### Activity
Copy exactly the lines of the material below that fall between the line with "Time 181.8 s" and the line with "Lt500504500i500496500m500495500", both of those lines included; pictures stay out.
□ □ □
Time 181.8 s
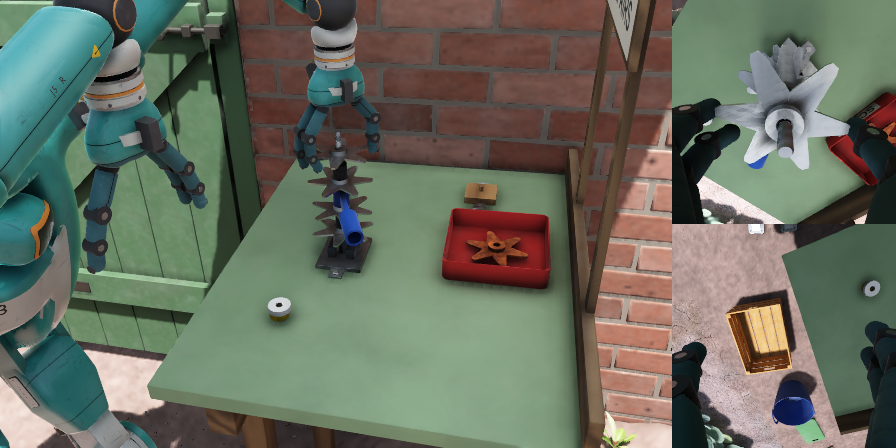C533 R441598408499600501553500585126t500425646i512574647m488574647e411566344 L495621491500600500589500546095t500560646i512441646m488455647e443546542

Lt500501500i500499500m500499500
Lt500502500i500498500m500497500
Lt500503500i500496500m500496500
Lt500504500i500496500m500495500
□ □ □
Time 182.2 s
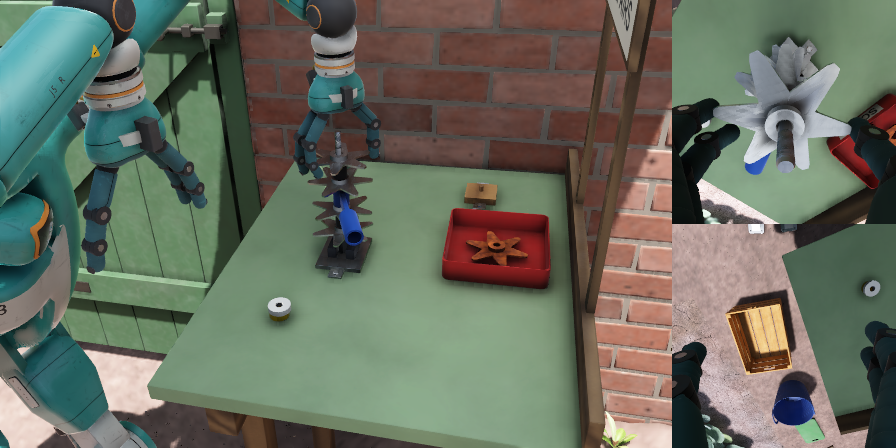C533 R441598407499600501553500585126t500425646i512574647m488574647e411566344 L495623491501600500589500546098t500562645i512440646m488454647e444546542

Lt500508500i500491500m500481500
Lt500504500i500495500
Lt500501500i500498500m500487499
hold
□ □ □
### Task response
Time 181.8 s
C533 R441598408499600501553500585126t500425646i512574647m488574647e411566344 L495621491500600500589500546095t500560646i512441646m488455647e443546542

Lt500501500i500499500m500499500
Lt500502500i500498500m500497500
Lt500503500i500496500m500496500
Lt500504500i500496500m500495500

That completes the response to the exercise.